Report: Buy land quickly to restore Everglades

Published: Tuesday, January 25, 2005 at 6:01 a.m.
Last Modified: Monday, January 24, 2005 at 11:50 p.m.
MIAMI - State and federal officials should buy more land, and do so quickly, in order to restore the Everglades before the property becomes developed or too expensive, according to a report released Monday.
The report on water storage is the seventh and final in a series by the National Academies of Sciences that gives advice to federal and state agencies and other entities engaged in restoring the greater Everglades.
The 30-year, $8.4 billion federal-state restoration program is intended to restore some of the natural water flow through the sensitive ecosystem that once stretched uninterrupted from a chain of lakes near Orlando to Florida Bay.
The report also suggested speeding up projects that restore the natural flow of the water and considering the use of Lake Okeechobee for additional water storage.
"The scientist are saying exactly what the environmental community has been saying for years," said John Adornato, Everglades Restoration Program Manager for the National Parks Conservation Association. "The bottom line is, we need more surface water storage."

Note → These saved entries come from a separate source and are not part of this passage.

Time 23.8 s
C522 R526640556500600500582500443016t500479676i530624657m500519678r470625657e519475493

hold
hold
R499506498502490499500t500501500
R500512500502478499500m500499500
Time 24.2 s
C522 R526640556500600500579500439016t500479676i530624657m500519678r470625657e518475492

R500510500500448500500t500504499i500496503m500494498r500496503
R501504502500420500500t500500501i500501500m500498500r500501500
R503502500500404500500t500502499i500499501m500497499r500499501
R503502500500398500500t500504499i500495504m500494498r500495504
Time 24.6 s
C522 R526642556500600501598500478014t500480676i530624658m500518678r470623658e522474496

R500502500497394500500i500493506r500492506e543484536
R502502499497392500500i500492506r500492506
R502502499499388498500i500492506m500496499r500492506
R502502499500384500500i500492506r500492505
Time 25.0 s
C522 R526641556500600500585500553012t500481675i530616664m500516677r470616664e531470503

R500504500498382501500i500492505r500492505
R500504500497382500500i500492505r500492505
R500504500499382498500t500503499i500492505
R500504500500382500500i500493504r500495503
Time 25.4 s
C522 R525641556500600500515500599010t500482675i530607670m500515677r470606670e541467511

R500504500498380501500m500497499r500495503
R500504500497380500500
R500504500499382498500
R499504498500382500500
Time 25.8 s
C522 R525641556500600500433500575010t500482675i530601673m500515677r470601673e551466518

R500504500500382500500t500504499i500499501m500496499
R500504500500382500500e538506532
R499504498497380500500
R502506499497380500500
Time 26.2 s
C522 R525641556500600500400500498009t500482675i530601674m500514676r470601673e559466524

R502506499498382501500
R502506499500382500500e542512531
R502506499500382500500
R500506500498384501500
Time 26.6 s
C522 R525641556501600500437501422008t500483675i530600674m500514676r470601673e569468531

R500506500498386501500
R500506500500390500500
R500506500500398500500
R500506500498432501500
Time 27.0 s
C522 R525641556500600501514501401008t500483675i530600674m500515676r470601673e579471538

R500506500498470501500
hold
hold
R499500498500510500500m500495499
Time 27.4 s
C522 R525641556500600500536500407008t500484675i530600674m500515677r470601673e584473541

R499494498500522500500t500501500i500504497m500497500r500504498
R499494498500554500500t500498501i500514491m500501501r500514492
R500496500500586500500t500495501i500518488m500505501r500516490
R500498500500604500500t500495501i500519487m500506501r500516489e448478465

The government is already spending $100 million to $200 million each year to buy land for Everglades restoration, according to the report.
But "it seems certain that some land not soon acquired will be developed or become significantly more expensive before the two-decade-long acquisition program can be completed," the report said. "Protecting the potential for restoration, i.e. protecting the land, is essential for successful restoration."
Officials at the South Florida Water Management District said they were still reviewing the 140-page report, but pointed out the state has already accelerated several projects.
"We're kind of leading with our hearts and our checkbooks," said Chip Merriam, deputy executive director of the water management district.
The report also said many restoration projects involve a lot of engineering and will require substantial maintenance - such as one plan to pump water underground for storage, which would provide about three-quarters of the planned water storage.
Instead, the report suggests restoring more natural systems first, for example providing more natural water flow to Everglades National Park.
"I think the report accurately captures some of the questions we have regarding underwater storage," said Dennis Duke, program manager for South Florida restoration for the Army Corps of Engineers.
Duke said the Corps would consider the recommendations as it moved forward with the plan.
The report also suggested looking at Lake Okeechobee to potentially store more water - which many environmentalists oppose because it would flood out the lake's marshy wetlands.
But Duke said increasing the water level of the lake wasn't a probable option at this time.
David Bogardus, a field officer for the World Wildlife Fund, said he interpreted the suggestion to raise water levels at Lake Okeechobee as a last resort. Otherwise, he said, the report's findings were positive.
"It's really groundbreaking for us because it really validates a lot of issues that we've been talking about for a long time," Bogardus said.